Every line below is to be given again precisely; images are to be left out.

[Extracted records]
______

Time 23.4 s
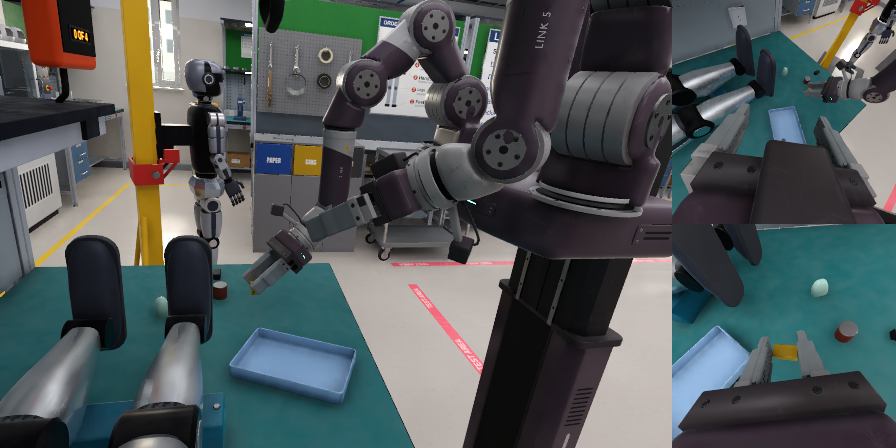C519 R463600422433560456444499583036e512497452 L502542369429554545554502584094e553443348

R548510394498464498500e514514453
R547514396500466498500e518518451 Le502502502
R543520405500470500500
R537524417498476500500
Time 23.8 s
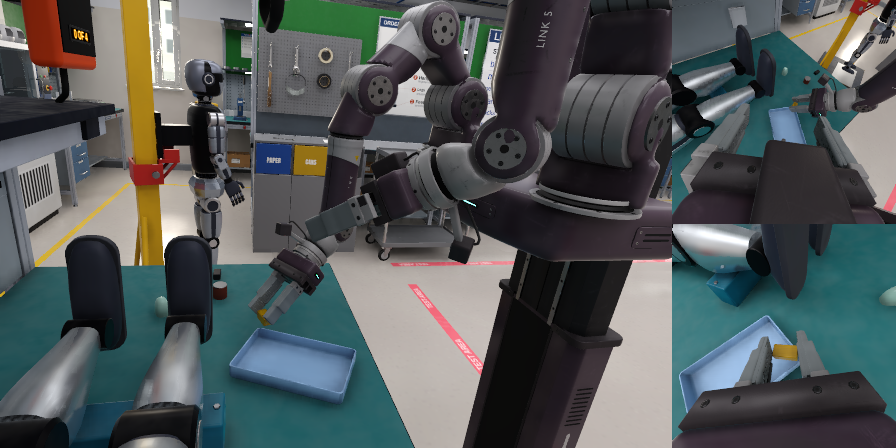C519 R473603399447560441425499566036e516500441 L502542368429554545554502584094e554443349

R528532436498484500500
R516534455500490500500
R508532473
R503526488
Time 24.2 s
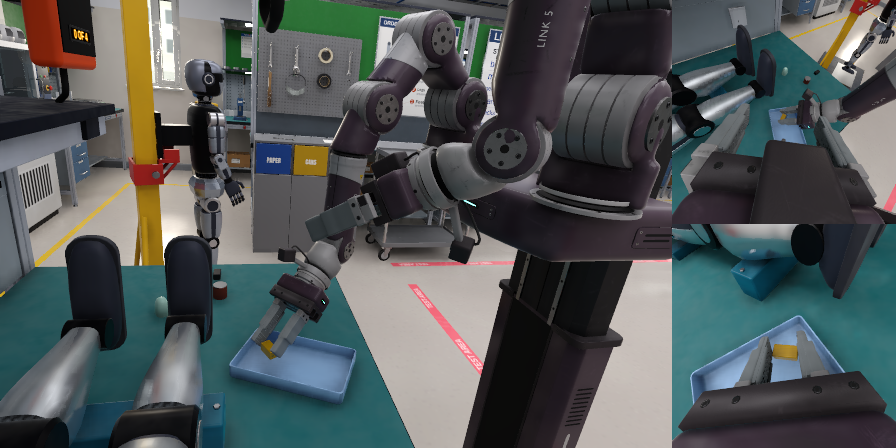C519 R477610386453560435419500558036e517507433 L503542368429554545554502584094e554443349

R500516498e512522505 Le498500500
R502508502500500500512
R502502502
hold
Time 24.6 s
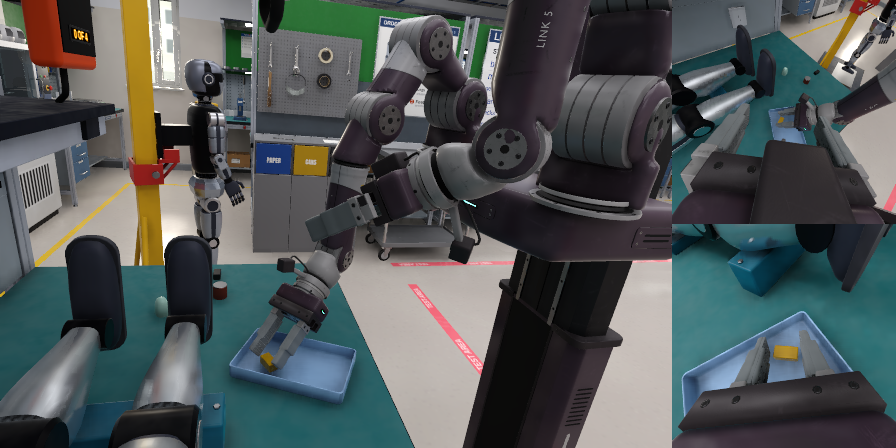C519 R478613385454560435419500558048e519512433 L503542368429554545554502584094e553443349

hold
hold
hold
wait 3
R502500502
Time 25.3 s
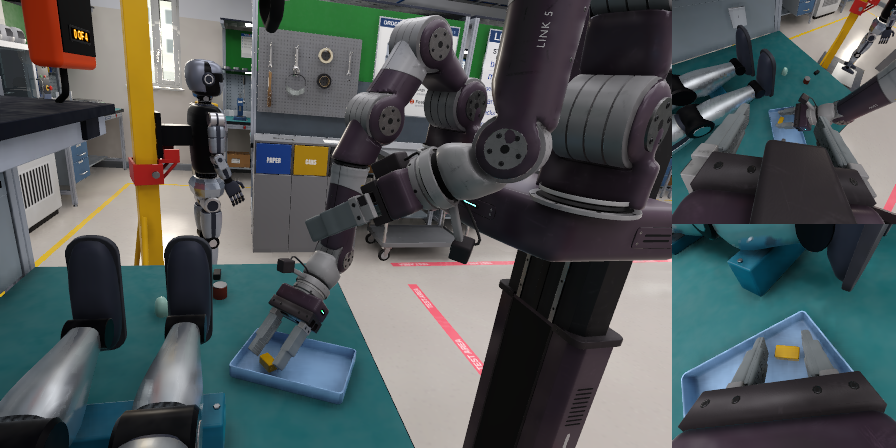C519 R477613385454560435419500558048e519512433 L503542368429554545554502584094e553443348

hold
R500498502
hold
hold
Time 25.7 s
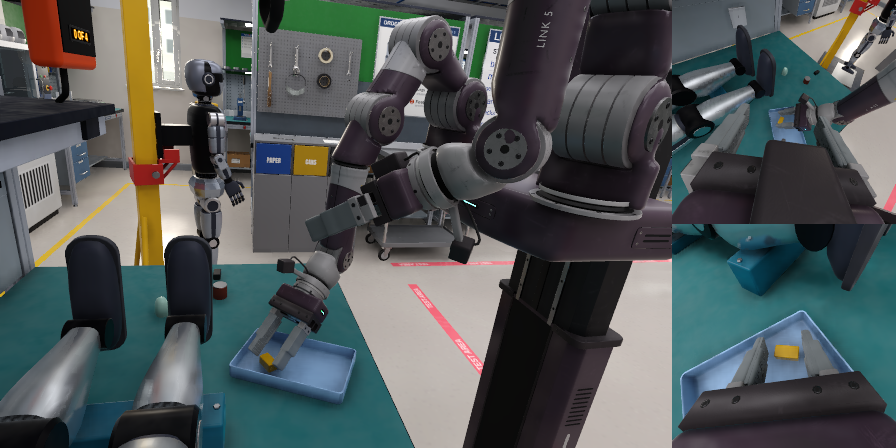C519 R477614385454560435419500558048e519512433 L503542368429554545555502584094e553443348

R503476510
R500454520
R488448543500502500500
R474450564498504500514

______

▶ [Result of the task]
Time 23.4 s
C519 R463600422433560456444499583036e512497452 L502542369429554545554502584094e553443348

R548510394498464498500e514514453
R547514396500466498500e518518451 Le502502502
R543520405500470500500
R537524417498476500500
Time 23.8 s
C519 R473603399447560441425499566036e516500441 L502542368429554545554502584094e554443349

R528532436498484500500
R516534455500490500500
R508532473
R503526488
Time 24.2 s
C519 R477610386453560435419500558036e517507433 L503542368429554545554502584094e554443349

R500516498e512522505 Le498500500
R502508502500500500512
R502502502
hold
Time 24.6 s
C519 R478613385454560435419500558048e519512433 L503542368429554545554502584094e553443349

hold
hold
hold
wait 3
R502500502
Time 25.3 s
C519 R477613385454560435419500558048e519512433 L503542368429554545554502584094e553443348

hold
R500498502
hold
hold
Time 25.7 s
C519 R477614385454560435419500558048e519512433 L503542368429554545555502584094e553443348

R503476510
R500454520
R488448543500502500500
R474450564498504500514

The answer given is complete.